While the project had been a total failure, and resulted only in two city-sized turbine-engine substructures, before it effectively bankrupted the Moon of both money and materials, contemporary Moonlings generally agreed that, while it was doubtful Operation Rotary would have been successful, it was for the best that the project ran out of money before it was completed, just in case it had. Without resupply from or regular trade with Earth, however, Operation Rotary had sounded the death knell for general lunar quality-of-life.
Fortunately, what was truly horrible martial planning turned out to be only mildly substandard civic planning. Dome 6, the main residential construct on the Moon, was fast becoming an overpopulated slum, and the engine substructures were easily converted into modest, if rural (as the Moonlings understood the term), housing. The residents of Turbine Cities East and West were formally considered squatters, as Operation Rotary was supposedly ongoing. Officially the People’s Democratic Lunar Republic was still at work on Operation Rotary, still at war with Earth, still under martial law, and still recounting the ballots of its first free election.
When Sebastian arrived home and stepped through the inner door of their improvised airlock, he took off his helmet and flipped the light switch. The hovel remained dark. Sebastian frowned in confusion. A low arrhythmic thumping sounded from the next room over.
“Home already?”
Sebastian squinted and saw his brother, Malachi, sitting on the couch, casually holding a section of lead pipe. After a brief assessment, Sebastian judged there was no immediate danger the weapon would be used on him, and, as his eyes adjusted, he began to take in the room in more detail. The place had been trashed.
Sebastian and Malachi were identical twins, moon miners from a family of moon miners. They had moved to TCW after their house in Dome 6 was commandeered by PDLR National Guard, and now lived in a broken-down compressor. The compressor itself afforded decent living space, divided into four different rooms by broad ply-board planks cutting—more or less—evenly across the steel-alloy cavity. The place was completely underground, accessible through a single porthole, facing the sky, the brothers’ lone modification to the superstructure. The setup saved on insulation from solar radiation and made burglary less likely; or at least it was believed to do these things.
“What happened?” Sebastian asked, as he started picking up the living room.
“One of your friend Frank’s buddies came over demanding money. I tried to explain to him that I wasn’t you, but apparently they get that a lot.”
“Really? Well, it can be confusing for people, I imagine.”
“He did a good job turning the place upside down.”
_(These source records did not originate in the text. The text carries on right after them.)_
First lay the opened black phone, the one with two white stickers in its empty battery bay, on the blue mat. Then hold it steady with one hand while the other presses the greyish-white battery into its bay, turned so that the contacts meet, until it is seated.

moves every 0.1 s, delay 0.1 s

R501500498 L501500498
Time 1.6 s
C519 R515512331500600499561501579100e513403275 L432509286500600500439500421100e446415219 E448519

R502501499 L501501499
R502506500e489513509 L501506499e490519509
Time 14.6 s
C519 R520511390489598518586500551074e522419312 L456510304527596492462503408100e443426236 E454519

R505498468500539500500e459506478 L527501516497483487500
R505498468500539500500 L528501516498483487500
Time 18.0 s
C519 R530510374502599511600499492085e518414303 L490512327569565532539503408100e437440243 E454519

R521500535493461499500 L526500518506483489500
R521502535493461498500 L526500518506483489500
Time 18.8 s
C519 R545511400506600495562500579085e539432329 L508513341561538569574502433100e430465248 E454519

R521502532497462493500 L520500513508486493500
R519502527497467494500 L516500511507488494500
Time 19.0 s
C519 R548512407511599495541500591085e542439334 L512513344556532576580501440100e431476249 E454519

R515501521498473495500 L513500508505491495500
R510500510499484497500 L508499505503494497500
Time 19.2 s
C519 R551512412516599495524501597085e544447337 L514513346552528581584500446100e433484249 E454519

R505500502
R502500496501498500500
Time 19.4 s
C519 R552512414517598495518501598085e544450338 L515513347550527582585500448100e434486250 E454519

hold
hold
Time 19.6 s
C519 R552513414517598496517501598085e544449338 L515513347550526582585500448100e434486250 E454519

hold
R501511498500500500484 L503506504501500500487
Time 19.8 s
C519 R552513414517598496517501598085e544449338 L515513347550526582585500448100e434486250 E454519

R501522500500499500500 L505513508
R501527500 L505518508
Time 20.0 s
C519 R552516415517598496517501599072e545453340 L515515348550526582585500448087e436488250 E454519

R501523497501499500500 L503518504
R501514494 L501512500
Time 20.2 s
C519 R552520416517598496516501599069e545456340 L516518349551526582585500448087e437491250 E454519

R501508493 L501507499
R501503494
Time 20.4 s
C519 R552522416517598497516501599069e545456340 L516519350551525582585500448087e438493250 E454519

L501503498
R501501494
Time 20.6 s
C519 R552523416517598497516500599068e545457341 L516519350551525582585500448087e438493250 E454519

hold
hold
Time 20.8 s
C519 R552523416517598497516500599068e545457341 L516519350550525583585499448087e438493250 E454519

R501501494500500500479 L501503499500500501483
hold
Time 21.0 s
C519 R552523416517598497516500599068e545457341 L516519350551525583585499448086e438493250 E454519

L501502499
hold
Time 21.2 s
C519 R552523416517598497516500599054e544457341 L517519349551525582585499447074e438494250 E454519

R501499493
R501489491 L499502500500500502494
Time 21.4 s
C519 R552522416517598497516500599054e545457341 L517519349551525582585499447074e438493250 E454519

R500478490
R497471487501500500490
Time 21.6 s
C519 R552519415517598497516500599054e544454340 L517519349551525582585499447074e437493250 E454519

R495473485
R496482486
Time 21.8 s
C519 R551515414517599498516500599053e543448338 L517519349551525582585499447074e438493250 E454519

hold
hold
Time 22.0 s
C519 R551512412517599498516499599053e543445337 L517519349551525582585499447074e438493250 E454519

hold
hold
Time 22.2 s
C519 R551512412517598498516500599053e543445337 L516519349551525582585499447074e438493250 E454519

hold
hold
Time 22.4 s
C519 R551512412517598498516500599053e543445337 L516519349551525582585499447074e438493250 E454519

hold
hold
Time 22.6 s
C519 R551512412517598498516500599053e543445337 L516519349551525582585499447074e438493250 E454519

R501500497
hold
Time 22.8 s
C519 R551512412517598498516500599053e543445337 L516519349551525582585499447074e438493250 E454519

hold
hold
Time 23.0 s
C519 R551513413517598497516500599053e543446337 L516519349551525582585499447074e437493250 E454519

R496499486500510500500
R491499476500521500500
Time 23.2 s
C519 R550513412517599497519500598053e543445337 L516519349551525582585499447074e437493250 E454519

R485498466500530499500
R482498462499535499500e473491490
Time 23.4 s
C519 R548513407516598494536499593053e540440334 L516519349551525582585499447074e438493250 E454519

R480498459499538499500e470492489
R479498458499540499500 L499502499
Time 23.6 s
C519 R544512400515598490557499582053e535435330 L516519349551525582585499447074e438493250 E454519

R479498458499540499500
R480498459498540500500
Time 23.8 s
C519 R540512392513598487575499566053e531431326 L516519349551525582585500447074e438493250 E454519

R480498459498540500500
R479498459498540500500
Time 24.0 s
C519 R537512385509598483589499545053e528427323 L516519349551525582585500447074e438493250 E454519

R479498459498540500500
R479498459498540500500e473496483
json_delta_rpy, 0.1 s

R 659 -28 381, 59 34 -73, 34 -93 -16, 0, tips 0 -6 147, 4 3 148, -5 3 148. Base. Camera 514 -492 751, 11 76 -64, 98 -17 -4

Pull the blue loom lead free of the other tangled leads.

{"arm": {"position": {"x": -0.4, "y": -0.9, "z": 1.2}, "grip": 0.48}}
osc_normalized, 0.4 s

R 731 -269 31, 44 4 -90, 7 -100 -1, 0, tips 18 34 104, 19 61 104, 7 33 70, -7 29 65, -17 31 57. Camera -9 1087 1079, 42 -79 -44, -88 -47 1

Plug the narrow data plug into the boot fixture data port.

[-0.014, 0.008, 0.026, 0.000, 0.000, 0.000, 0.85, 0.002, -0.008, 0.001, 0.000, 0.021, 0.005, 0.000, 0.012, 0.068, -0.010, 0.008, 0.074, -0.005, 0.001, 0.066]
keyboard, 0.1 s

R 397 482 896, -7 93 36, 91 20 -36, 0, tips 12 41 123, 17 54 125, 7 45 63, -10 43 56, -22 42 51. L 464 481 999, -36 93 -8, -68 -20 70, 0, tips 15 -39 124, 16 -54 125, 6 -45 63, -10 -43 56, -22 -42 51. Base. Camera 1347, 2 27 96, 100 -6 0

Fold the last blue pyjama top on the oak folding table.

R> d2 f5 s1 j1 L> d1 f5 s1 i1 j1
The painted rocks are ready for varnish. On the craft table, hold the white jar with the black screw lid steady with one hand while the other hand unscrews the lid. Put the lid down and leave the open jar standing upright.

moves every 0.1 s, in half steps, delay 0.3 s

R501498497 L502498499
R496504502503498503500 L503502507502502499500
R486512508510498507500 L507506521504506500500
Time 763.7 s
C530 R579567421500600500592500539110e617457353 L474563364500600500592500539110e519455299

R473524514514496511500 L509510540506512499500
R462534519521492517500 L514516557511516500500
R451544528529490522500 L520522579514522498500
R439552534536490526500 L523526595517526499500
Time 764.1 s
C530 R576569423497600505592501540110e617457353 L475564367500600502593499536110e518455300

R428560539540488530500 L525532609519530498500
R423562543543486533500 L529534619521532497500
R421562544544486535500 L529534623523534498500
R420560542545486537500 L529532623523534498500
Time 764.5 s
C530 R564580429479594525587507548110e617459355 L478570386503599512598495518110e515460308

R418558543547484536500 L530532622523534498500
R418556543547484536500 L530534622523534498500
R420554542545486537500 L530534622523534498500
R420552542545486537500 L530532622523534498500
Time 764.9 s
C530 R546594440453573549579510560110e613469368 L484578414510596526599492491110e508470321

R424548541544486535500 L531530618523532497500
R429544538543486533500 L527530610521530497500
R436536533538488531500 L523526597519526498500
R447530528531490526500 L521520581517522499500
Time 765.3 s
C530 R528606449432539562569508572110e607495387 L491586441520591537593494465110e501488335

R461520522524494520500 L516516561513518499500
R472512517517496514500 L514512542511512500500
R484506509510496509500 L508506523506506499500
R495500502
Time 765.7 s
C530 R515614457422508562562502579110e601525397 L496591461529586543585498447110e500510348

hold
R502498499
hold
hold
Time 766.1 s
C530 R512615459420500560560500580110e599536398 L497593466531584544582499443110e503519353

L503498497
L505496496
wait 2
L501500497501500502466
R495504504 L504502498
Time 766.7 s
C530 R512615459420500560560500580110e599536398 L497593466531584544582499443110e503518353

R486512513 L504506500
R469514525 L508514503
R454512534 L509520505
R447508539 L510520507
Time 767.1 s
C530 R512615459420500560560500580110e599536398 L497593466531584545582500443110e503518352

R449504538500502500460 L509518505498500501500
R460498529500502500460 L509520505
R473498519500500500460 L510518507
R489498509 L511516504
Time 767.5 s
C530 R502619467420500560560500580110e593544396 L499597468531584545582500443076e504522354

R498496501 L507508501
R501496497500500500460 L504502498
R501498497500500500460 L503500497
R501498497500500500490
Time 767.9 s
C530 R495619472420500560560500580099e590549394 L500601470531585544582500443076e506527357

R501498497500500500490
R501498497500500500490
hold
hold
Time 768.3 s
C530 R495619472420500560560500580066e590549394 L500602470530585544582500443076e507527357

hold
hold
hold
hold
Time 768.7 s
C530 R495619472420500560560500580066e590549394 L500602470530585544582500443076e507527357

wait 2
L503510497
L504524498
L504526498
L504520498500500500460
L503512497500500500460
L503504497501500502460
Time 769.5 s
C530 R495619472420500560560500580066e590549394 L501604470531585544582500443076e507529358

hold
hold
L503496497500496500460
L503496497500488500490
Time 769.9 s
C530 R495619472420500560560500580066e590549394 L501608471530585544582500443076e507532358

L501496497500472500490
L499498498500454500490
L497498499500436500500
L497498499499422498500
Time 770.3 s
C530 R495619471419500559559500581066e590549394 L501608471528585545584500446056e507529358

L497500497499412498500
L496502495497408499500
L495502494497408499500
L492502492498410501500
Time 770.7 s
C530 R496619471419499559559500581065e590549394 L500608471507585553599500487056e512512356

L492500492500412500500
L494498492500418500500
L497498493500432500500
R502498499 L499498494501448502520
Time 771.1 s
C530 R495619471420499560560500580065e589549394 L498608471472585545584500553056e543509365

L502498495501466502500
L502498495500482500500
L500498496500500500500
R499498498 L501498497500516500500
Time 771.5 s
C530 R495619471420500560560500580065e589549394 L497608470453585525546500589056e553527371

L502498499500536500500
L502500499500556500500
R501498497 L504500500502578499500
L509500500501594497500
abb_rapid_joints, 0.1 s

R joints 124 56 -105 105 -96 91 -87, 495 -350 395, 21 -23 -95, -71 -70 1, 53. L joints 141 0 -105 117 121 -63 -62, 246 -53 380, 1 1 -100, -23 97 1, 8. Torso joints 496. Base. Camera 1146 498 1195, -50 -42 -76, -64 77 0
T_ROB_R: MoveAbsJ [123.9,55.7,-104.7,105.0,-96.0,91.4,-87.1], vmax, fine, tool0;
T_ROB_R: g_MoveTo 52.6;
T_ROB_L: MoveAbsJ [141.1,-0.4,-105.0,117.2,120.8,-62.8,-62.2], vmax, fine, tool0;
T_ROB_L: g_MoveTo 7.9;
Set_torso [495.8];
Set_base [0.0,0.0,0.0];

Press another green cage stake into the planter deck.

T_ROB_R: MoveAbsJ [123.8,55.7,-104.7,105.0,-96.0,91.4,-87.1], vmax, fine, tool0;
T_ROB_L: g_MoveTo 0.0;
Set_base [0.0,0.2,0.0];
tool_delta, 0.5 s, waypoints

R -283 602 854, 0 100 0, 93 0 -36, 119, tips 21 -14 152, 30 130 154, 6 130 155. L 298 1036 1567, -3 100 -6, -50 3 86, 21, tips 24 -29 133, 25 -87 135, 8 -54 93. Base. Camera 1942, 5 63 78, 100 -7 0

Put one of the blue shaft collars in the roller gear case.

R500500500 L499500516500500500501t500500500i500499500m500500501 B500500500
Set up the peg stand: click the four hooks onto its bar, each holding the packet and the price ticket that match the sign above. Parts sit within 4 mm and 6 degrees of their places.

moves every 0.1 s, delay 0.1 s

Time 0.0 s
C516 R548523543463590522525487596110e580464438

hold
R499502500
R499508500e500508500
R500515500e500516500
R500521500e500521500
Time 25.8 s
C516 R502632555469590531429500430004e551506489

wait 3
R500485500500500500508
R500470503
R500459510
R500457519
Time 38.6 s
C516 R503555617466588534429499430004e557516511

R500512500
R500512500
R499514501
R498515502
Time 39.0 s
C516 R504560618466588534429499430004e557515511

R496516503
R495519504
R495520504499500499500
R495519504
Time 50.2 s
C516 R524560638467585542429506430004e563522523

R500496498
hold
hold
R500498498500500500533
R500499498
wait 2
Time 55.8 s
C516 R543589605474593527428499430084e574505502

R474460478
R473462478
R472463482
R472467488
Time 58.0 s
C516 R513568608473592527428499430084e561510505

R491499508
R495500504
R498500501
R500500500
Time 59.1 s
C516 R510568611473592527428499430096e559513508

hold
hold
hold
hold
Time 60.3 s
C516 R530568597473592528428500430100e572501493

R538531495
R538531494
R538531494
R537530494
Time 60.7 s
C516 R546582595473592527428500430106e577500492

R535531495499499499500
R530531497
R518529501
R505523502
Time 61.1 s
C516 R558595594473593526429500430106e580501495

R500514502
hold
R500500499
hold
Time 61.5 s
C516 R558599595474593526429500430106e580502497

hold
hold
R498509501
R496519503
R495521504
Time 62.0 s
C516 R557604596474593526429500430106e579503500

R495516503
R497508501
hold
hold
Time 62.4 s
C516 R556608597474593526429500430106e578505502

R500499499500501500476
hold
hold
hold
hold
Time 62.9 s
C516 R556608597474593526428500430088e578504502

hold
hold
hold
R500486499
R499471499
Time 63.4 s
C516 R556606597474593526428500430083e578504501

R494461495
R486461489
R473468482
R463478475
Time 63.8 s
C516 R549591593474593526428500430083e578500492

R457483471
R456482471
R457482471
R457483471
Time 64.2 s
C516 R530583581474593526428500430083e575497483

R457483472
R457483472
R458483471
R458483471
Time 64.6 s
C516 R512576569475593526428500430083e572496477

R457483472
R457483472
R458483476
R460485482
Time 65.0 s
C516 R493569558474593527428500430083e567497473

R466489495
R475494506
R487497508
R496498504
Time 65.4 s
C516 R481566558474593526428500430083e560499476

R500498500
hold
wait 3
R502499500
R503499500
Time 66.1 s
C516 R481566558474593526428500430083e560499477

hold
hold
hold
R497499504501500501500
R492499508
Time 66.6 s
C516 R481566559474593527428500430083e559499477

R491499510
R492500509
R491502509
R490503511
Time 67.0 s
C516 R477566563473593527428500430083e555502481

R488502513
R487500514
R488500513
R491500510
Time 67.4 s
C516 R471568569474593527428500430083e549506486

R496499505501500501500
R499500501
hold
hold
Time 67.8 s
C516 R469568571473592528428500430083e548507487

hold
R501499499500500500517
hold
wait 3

“I’m surprised he didn’t take anything.”
“He tried. I stunned him with this,” Malachi held up the pipe.
“Where is he now?”
“In your foot locker.”
“Ah. So that’s what that noise is.”
“He’s your problem now. I’m going into town.”
“Why?”
“To get drunk. And a new light bulb. I expect you to have this place cleaned up by the time I get back.”
“Maybe.”
Malachi gave him what—in the gloom—appeared to be a hard look, got up off the couch, and went over to grab his EVA suit off the hook. He pulled it on and sealed up his helmet. Sebastian rearranged the junk on the floor into neater piles. The knocking from Sebastian’s room became briefly louder, and then stopped at once. Malachi cocked his head to one side, as though unsure over his choice of the old footlocker, but soon shook it off. He tossed the lead pipe down on the couch for Sebastian’s use, stepped into the airlock, and out in the cold vacuum of space.